TRAFFIC LIGHT HALLOWEEN COSTUME DIRECTIONS:
- First I prepped the cardboard box. I taped the box together so it was closed. I taped it on the inside so I would not have to paint over the tape. I cut out the bottom completely (where the legs go) and then cut out two circles on each side for the arms. Lastly I cut out a circle on top for the head.
- Next I painted the entire box black. If you stand it up so that the open side is on the ground, you can paint the whole box in one sitting (I did this in my garage with another cardboard box laid down). You will have to leave the paint to dry overnight so give yourself a day or two lead time, especially if you need to paint two coats.
- Next I took three tap lights, added batteries and painted the white light part red, yellow or green. I let that dry overnight.
- Since I had time, I waited for the color paint to dry, and then the next night painted the outside of the tap light (the beige part) black to blend in with the traffic light.
- After all of the paint was dry, I cut out three semi-ovals from the black foam. I basically measured from about 10 o’clock to 2 o’clock on the tap light and cut a diameter on the semi-oval that large.

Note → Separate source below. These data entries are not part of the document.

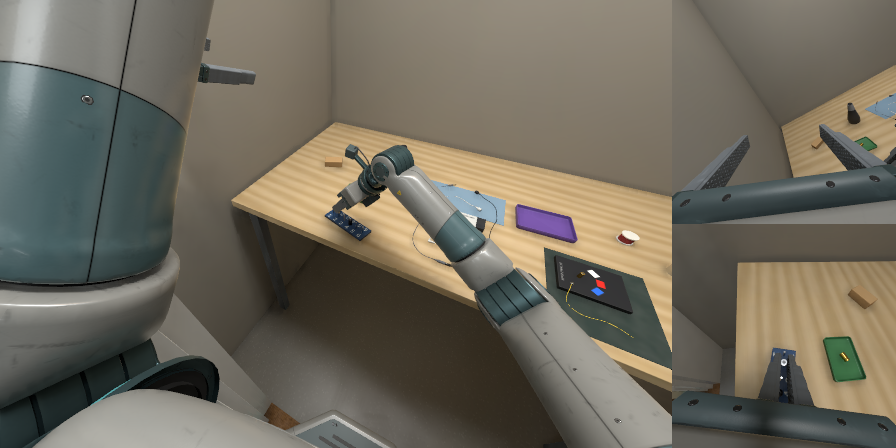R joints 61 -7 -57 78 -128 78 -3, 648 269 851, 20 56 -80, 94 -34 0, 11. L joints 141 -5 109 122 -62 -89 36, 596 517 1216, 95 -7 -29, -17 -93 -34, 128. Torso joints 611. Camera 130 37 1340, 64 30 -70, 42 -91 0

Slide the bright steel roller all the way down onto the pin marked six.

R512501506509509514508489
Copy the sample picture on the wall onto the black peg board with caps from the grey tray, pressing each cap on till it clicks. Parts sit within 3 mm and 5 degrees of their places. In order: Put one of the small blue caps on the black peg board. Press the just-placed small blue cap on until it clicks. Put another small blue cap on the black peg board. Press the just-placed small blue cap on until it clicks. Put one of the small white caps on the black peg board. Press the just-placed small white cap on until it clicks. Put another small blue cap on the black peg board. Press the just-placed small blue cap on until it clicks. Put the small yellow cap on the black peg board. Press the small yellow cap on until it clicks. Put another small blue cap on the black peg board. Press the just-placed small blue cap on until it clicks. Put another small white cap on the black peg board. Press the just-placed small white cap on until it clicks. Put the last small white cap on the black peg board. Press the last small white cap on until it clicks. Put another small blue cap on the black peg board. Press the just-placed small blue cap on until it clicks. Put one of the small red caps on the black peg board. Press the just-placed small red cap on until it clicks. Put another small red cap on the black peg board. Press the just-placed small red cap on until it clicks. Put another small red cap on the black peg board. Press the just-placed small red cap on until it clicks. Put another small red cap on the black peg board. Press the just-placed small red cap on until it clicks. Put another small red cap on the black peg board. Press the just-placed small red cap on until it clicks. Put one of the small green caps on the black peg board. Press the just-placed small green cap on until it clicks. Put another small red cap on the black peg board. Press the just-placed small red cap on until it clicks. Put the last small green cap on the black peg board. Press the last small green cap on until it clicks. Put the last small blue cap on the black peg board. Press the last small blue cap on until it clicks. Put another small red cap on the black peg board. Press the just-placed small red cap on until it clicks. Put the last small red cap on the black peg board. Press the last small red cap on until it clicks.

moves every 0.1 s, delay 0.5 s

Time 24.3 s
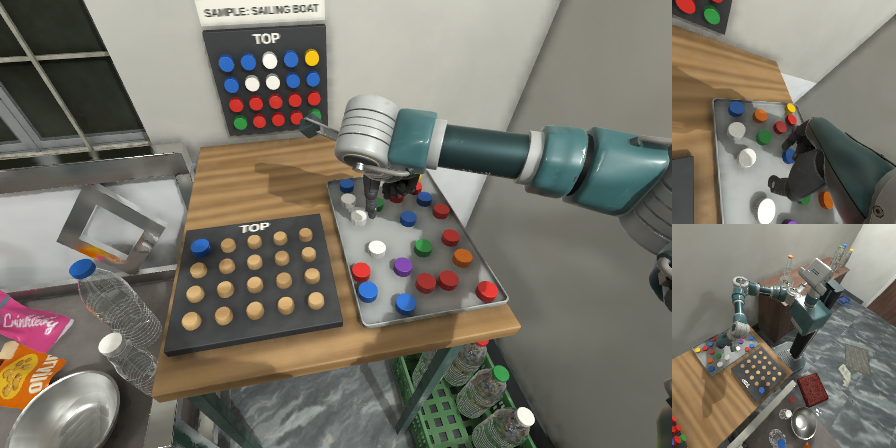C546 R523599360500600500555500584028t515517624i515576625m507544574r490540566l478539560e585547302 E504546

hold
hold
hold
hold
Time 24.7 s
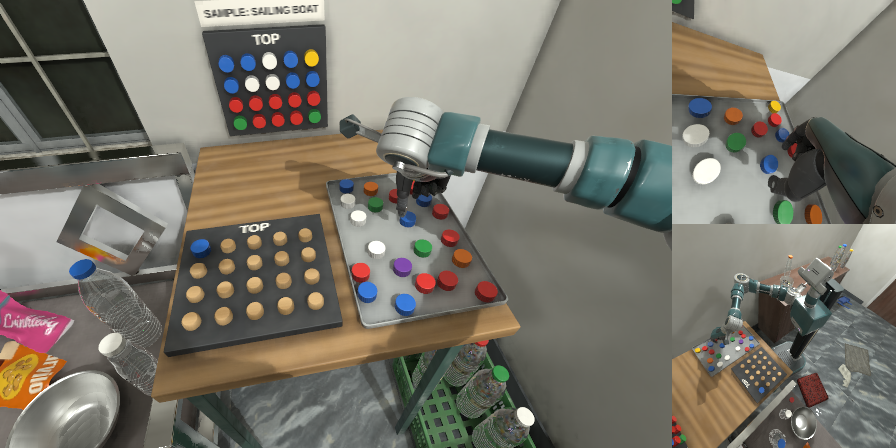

- I then used my hot glue gun to assemble the pieces. First I glued the semi-ovals to the tops of the tap lights to create that awning you see above the actual light. Next I glued each light to the box – don’t forget red is on top (for some reason that confused me and I had to Google it)
- My son wore black sweat pants and a black long sleeve T (this would be a great costume in weather where you have to wear a jacket underneath, because it won’t interfere with the costume!) and viola…. Traffic Light Halloween Costume… it was that easy!
TRAFFIC LIGHT HALLOWEEN COSTUME TIPS:
1. Especially if your child is short, make sure the box is cut so it is not too long. You can see in the picture, the box was too long and my son had trouble walking. Luckily he was only four that Halloween and we only went trick or treating to a few houses on our block.
- I used hot glue because that is what I had, but if I make this again (which I am thinking I am going to re-create for myself this year) I would investigate some stronger glue options.
- If you have time do two coats of the red, yellow and green (one each night for two nights). You can see in my picture the green paint is coming off a little.
This was such a fun and easy costume to make. My son loved it! And for an older kid, this traffic light Halloween costume is actually functional as it provides light while trick or treating at night!